Petróleo e dados
Muitas vezes ouvimos que os dados são o novo petróleo. Mas essa comparação é enganosa: o petróleo é um recurso escasso; já os dados existirão enquanto houver vida humana. Como lembra o sociólogo Sérgio Amadeu, os dados foram transformados em mercadoria, e essa mercadoria está concentrada nas mãos das grandes plataformas digitais.
Essas empresas, com seus algoritmos de aprendizado de máquina, não apenas registram nossos hábitos: elas predizem nossos desejos futuros e moldam nossas escolhas. Para aumentar esse controle, somos vigiados constantemente por câmeras, sensores e sistemas que extraem informações do nosso cotidiano e as entregam, de mãos beijadas, às big techs.

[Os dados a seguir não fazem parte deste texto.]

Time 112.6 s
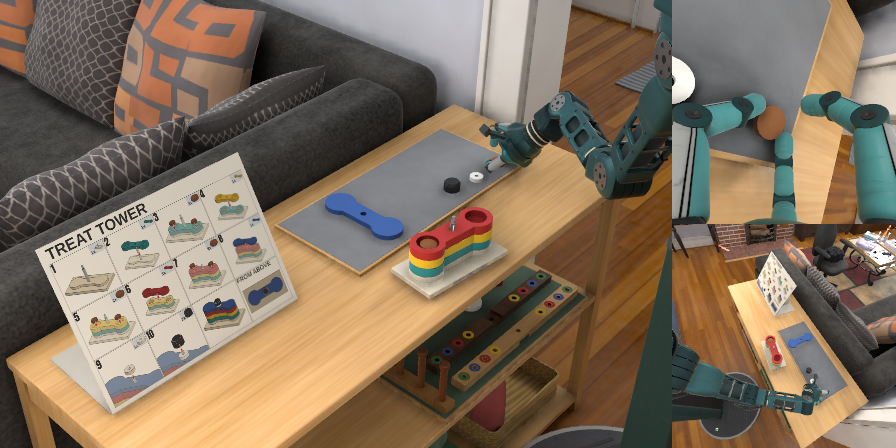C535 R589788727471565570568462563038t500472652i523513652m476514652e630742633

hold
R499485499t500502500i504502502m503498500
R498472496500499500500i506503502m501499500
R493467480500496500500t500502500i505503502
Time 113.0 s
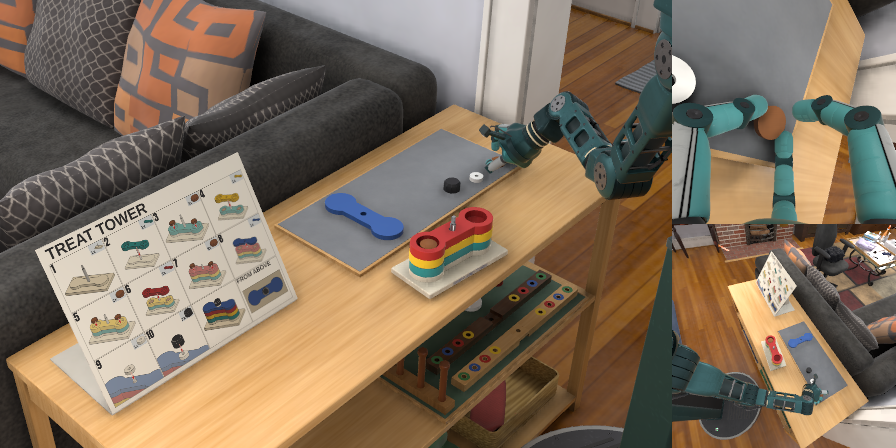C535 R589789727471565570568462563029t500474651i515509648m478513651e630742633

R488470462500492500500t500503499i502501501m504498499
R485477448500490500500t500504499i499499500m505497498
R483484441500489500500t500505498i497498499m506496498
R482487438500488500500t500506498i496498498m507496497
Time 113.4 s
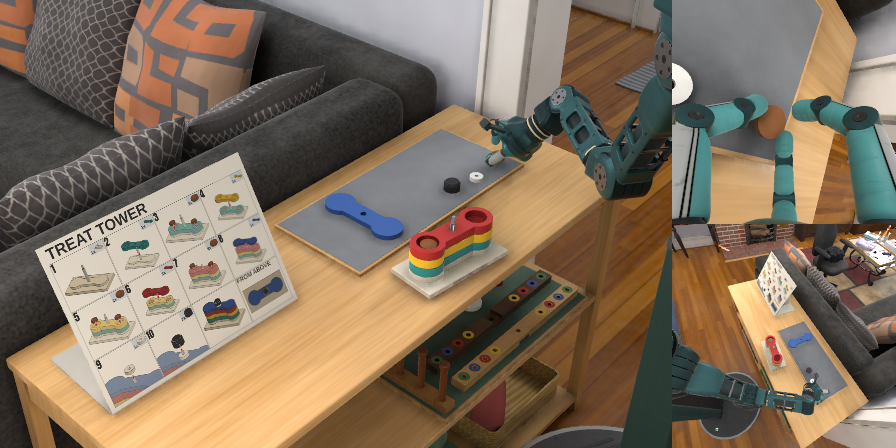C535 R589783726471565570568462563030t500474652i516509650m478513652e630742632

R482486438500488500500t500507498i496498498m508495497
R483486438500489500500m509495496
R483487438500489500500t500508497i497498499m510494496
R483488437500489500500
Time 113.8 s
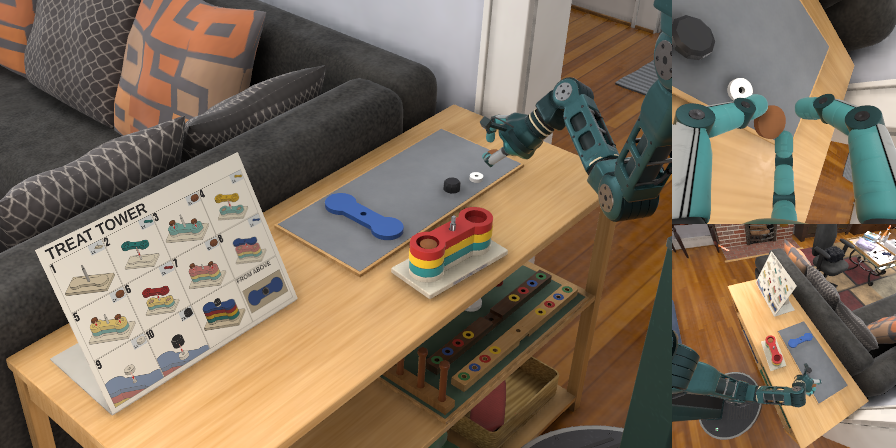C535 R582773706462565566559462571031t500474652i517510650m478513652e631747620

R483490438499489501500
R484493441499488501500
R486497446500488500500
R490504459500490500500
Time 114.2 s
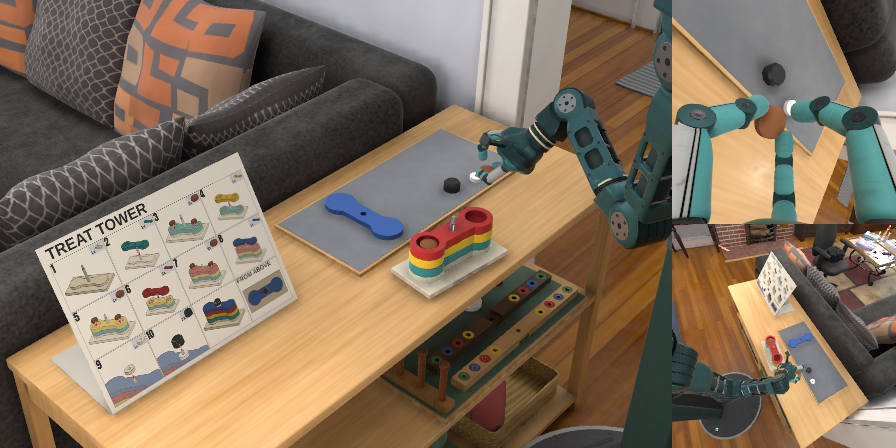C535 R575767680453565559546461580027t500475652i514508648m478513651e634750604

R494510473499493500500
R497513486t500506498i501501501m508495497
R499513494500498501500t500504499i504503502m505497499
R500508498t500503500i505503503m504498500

O resultado é alarmante: a vida humana está sendo apropriada pela conversão em dados. Como afirma o pesquisador Michael Kwet, trata-se de uma nova face do colonialismo digital, um processo em que a riqueza imaterial gerada por populações inteiras reforça a dependência tecnológica e o imperialismo global.

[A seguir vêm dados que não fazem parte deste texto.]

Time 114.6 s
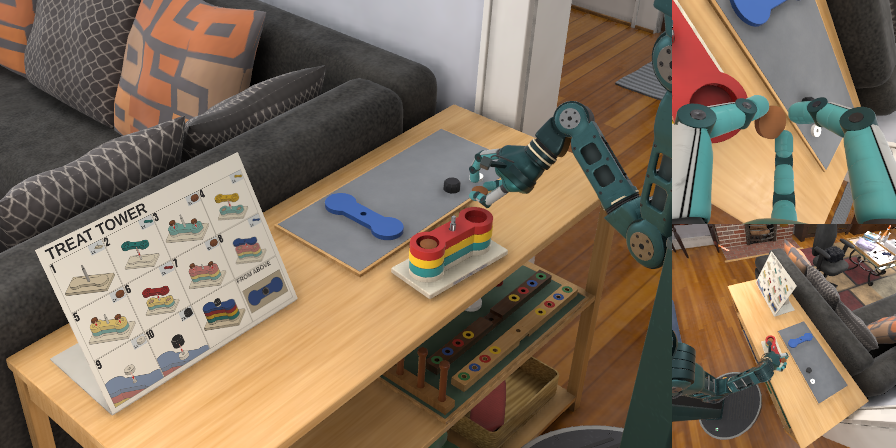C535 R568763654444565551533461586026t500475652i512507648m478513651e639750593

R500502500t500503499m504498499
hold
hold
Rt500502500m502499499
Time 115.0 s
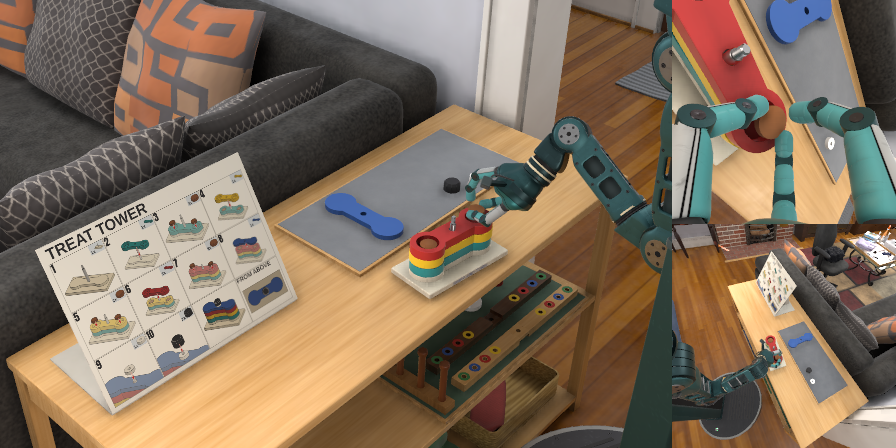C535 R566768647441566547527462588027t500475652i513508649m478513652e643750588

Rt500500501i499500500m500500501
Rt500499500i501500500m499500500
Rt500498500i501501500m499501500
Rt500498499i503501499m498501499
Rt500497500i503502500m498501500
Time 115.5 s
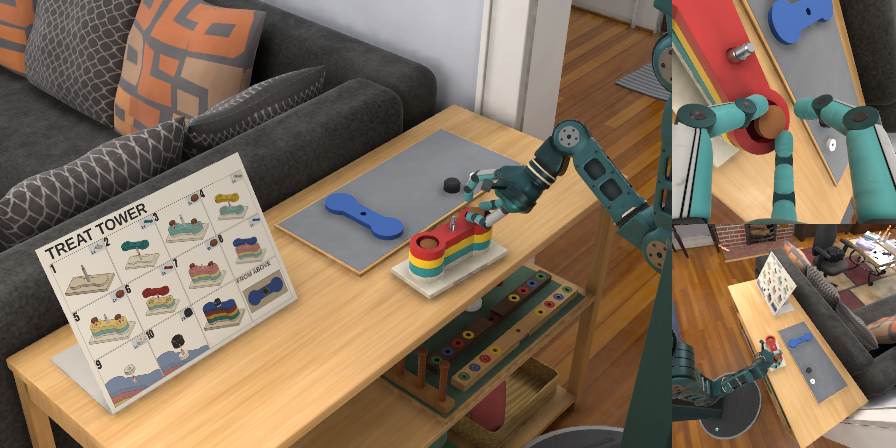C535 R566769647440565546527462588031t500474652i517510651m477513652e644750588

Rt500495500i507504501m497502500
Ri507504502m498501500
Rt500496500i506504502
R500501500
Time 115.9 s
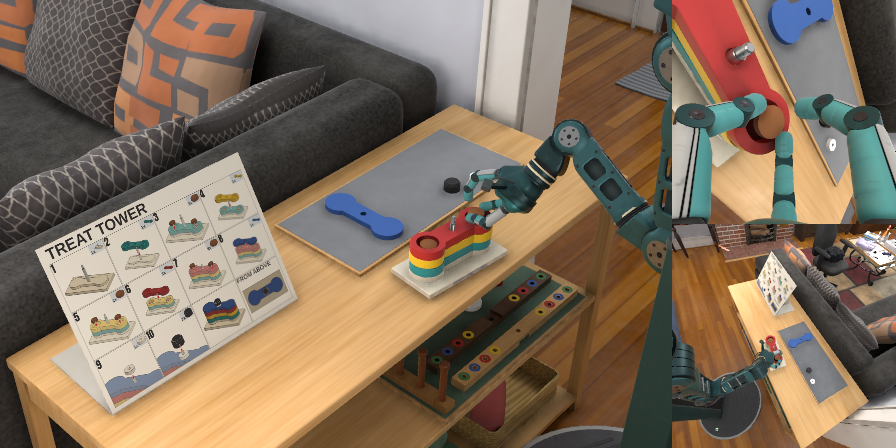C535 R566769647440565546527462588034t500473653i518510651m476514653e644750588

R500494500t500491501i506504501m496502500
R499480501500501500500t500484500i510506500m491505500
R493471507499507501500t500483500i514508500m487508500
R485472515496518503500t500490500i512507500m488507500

As receitas e lucros das plataformas digitais são espetaculares, e passam a ideia de que prestam serviços gratuitos à sociedade. Na verdade, entregamos nossos comportamentos, padrões de consumo e preferências íntimas. Isso concentra poder econômico e político nas mãos de poucos conglomerados, que controlam mercados de propaganda, manipulação de opinião, influência cultural.

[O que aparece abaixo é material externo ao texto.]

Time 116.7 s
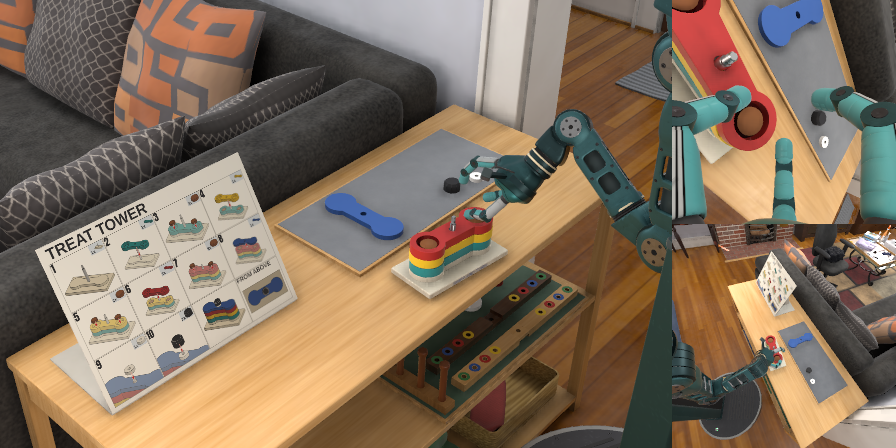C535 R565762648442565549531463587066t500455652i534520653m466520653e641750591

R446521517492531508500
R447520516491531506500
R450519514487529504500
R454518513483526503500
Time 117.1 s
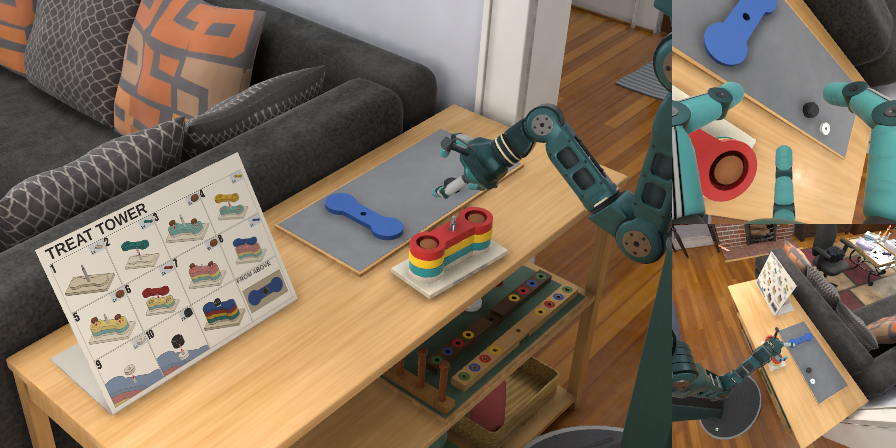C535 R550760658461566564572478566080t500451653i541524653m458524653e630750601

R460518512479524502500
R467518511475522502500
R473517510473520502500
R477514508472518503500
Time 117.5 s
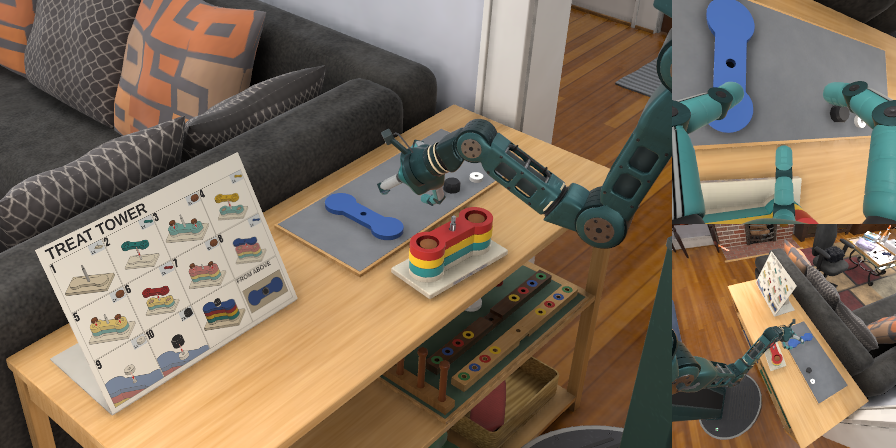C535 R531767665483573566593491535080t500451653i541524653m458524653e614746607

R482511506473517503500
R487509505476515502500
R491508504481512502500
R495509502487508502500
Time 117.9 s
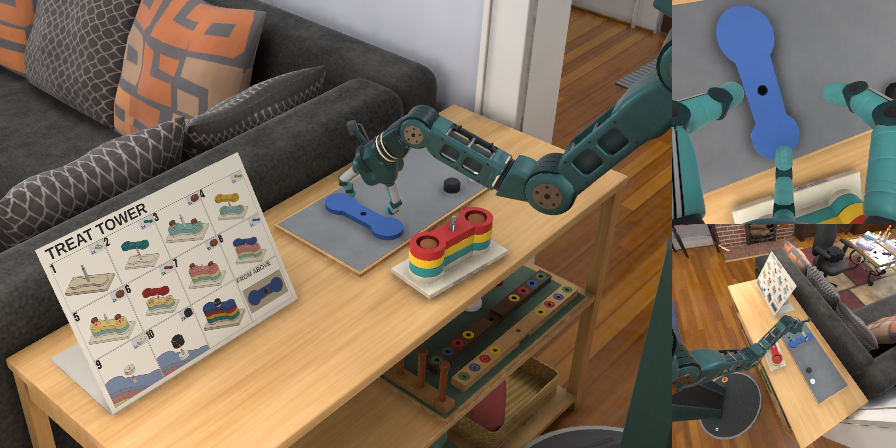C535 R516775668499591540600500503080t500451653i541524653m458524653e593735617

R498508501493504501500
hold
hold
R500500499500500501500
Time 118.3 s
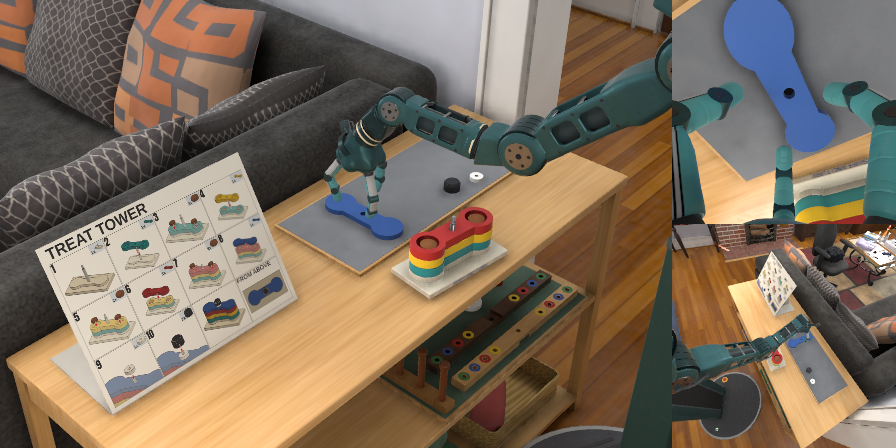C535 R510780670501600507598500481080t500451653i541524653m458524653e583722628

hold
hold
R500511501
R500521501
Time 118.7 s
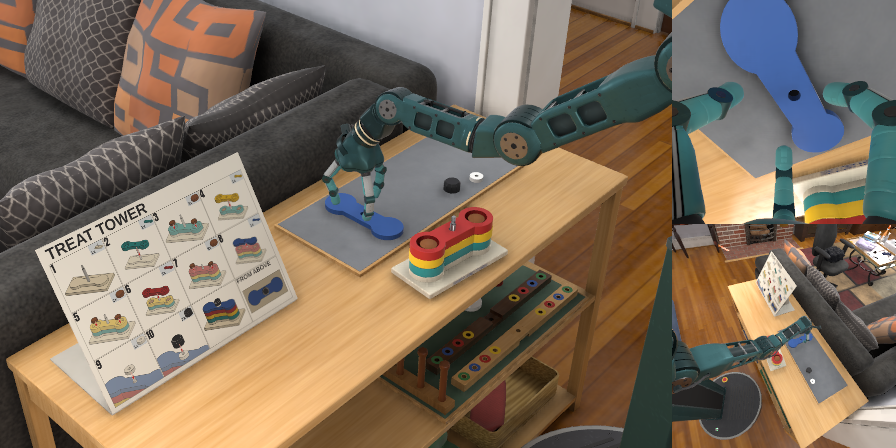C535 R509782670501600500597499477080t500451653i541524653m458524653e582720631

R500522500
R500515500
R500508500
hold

Diante disso, o Brasil tenta reagir. Em agosto de 2024 o Governo Federal apresentou o Plano Brasileiro de Inteligência Artificial (PBIA). O plano prevê investimentos de até R$ 23 bilhões e a aquisição de um dos cinco supercomputadores mais potentes do mundo. O objetivo declarado é posicionar o país como protagonista global na área e garantir que a IA desenvolvida aqui esteja alinhada às nossas demandas sociais, culturais e econômicas.
A iniciativa é importante: precisamos de soberania tecnológica para não nos tornarmos apenas fornecedores de dados para impérios digitais estrangeiros. Mas o desafio é imenso.
Ou o Brasil assume de fato o controle sobre seus dados e tecnologias, ou permaneceremos como colônia digital, explorados pela extração invisível daquilo que temos de mais humano: nossas informações, nossa intimidade e nossa própria vida.